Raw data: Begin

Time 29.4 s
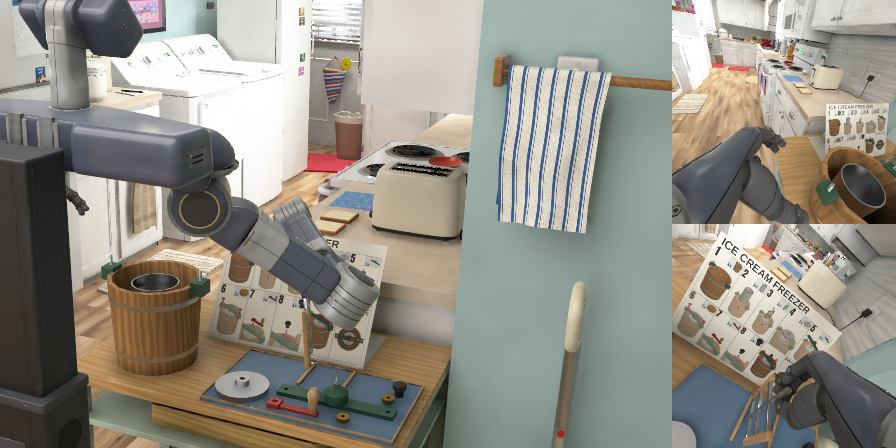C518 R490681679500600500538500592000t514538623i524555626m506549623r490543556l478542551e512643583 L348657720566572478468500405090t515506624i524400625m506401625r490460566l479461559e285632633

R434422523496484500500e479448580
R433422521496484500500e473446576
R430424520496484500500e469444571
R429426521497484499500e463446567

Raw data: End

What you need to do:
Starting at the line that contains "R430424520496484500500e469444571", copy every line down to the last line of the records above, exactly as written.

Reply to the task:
R430424520496484500500e469444571
R429426521497484499500e463446567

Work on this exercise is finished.